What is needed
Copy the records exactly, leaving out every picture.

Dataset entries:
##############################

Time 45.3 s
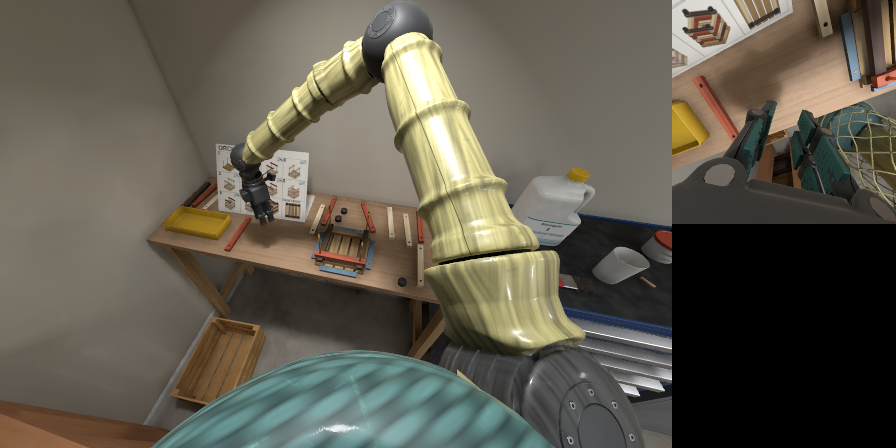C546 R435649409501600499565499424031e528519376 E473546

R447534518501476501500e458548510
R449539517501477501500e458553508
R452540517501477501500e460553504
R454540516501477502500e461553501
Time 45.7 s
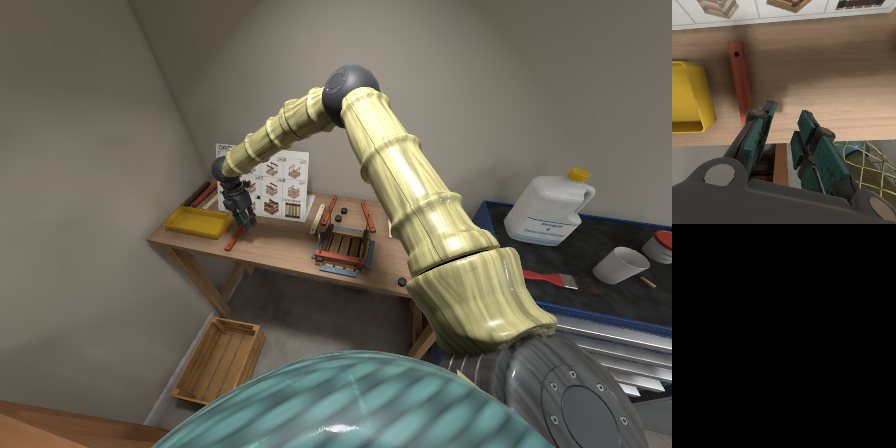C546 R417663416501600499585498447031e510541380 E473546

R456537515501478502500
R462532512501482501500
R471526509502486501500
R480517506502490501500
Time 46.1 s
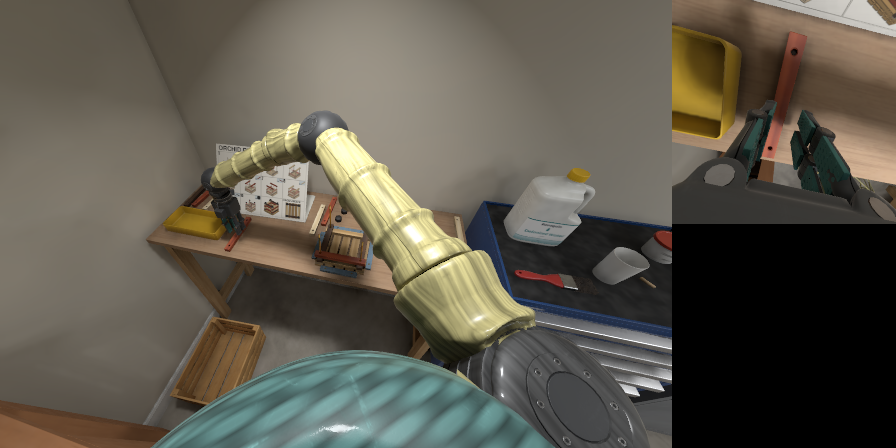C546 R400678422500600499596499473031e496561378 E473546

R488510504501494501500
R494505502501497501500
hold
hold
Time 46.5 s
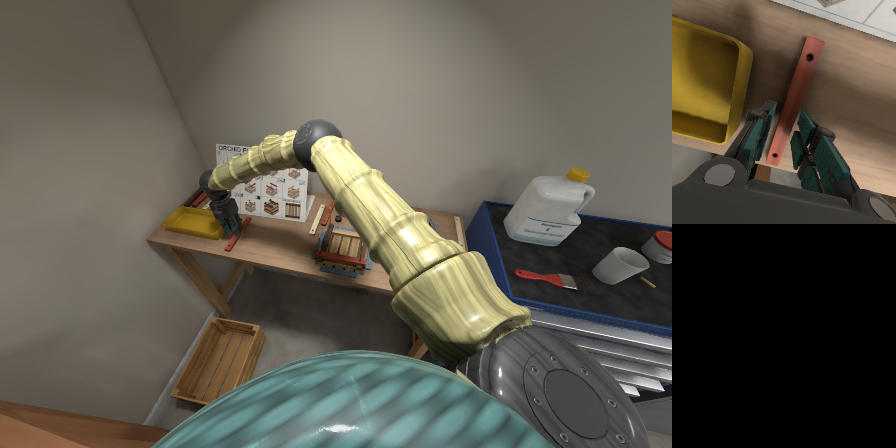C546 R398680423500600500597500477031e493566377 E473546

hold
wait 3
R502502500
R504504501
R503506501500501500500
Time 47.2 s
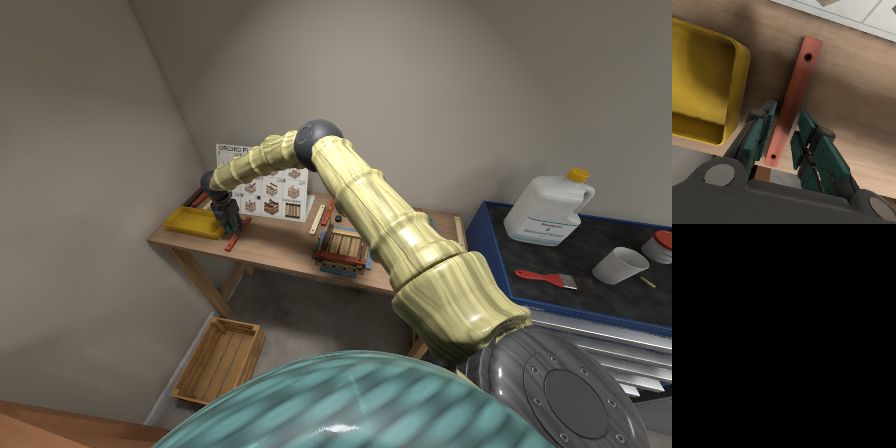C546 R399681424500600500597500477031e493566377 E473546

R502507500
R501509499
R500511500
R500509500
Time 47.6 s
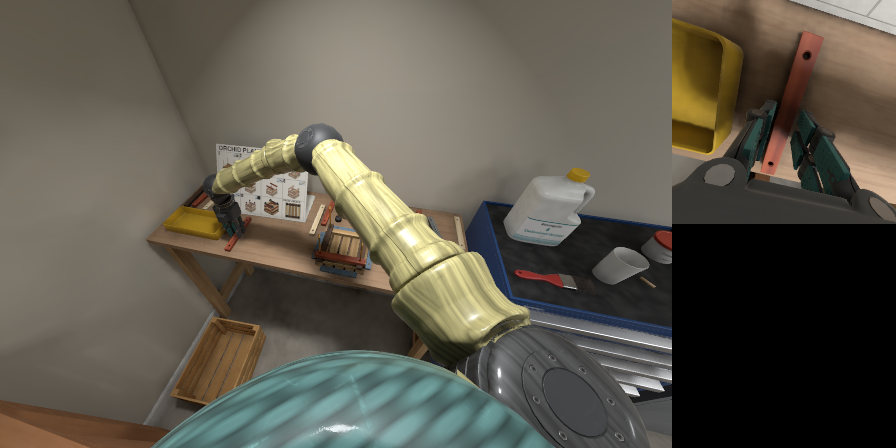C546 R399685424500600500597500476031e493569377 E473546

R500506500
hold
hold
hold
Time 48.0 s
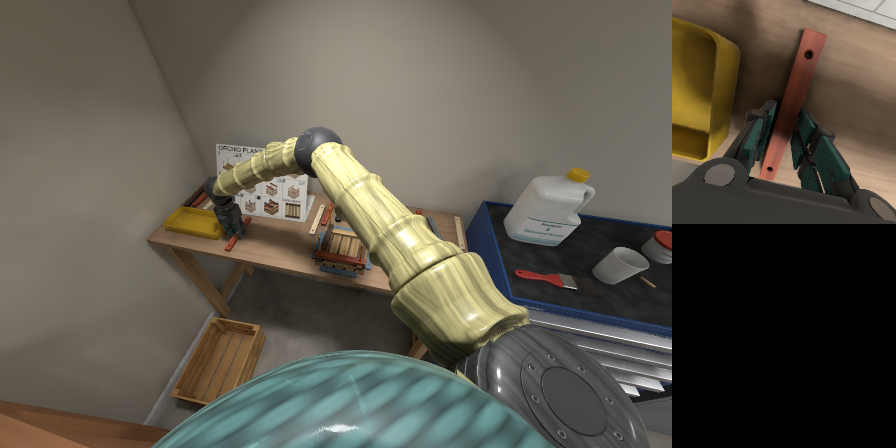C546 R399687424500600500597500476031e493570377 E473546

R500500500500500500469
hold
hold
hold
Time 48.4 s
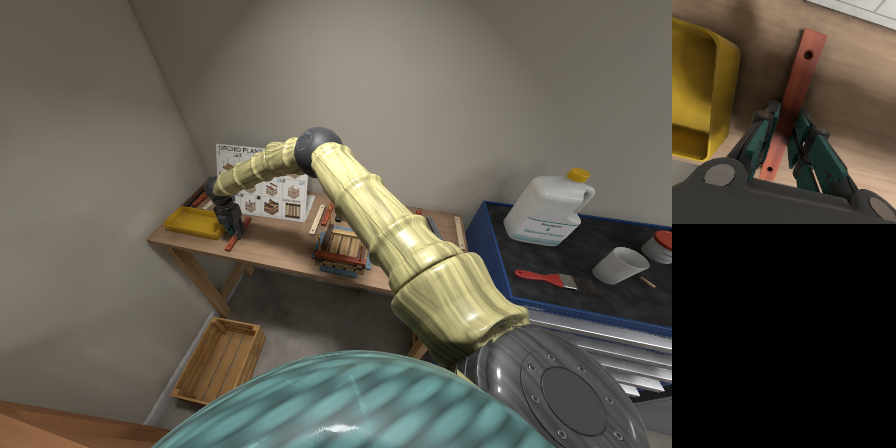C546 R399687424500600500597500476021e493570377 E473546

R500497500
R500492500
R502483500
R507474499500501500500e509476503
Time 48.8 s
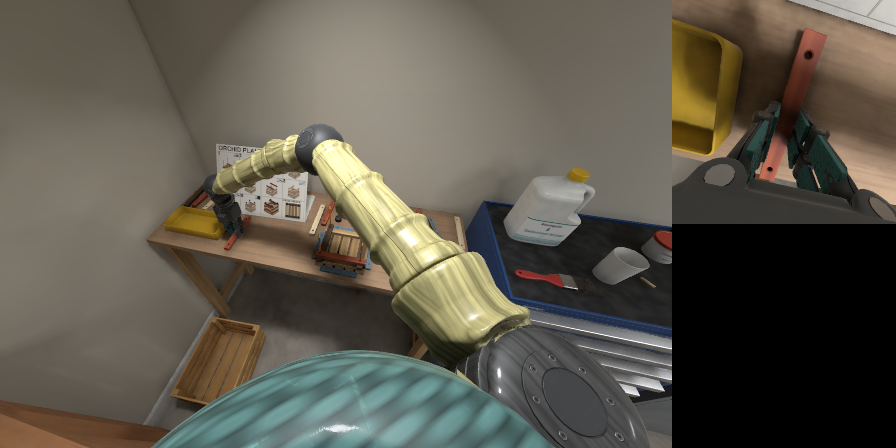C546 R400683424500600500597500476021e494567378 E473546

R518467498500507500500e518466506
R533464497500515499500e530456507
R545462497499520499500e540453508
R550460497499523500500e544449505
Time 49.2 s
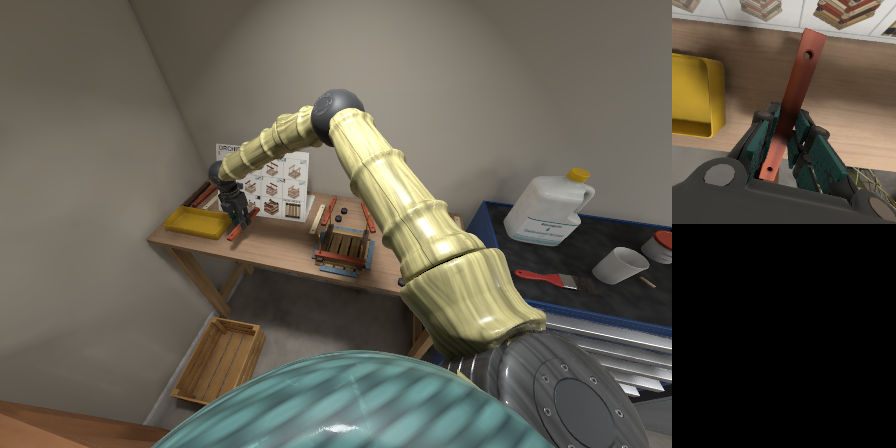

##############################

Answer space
Time 45.3 s
C546 R435649409501600499565499424031e528519376 E473546

R447534518501476501500e458548510
R449539517501477501500e458553508
R452540517501477501500e460553504
R454540516501477502500e461553501
Time 45.7 s
C546 R417663416501600499585498447031e510541380 E473546

R456537515501478502500
R462532512501482501500
R471526509502486501500
R480517506502490501500
Time 46.1 s
C546 R400678422500600499596499473031e496561378 E473546

R488510504501494501500
R494505502501497501500
hold
hold
Time 46.5 s
C546 R398680423500600500597500477031e493566377 E473546

hold
wait 3
R502502500
R504504501
R503506501500501500500
Time 47.2 s
C546 R399681424500600500597500477031e493566377 E473546

R502507500
R501509499
R500511500
R500509500
Time 47.6 s
C546 R399685424500600500597500476031e493569377 E473546

R500506500
hold
hold
hold
Time 48.0 s
C546 R399687424500600500597500476031e493570377 E473546

R500500500500500500469
hold
hold
hold
Time 48.4 s
C546 R399687424500600500597500476021e493570377 E473546

R500497500
R500492500
R502483500
R507474499500501500500e509476503
Time 48.8 s
C546 R400683424500600500597500476021e494567378 E473546

R518467498500507500500e518466506
R533464497500515499500e530456507
R545462497499520499500e540453508
R550460497499523500500e544449505
Time 49.2 s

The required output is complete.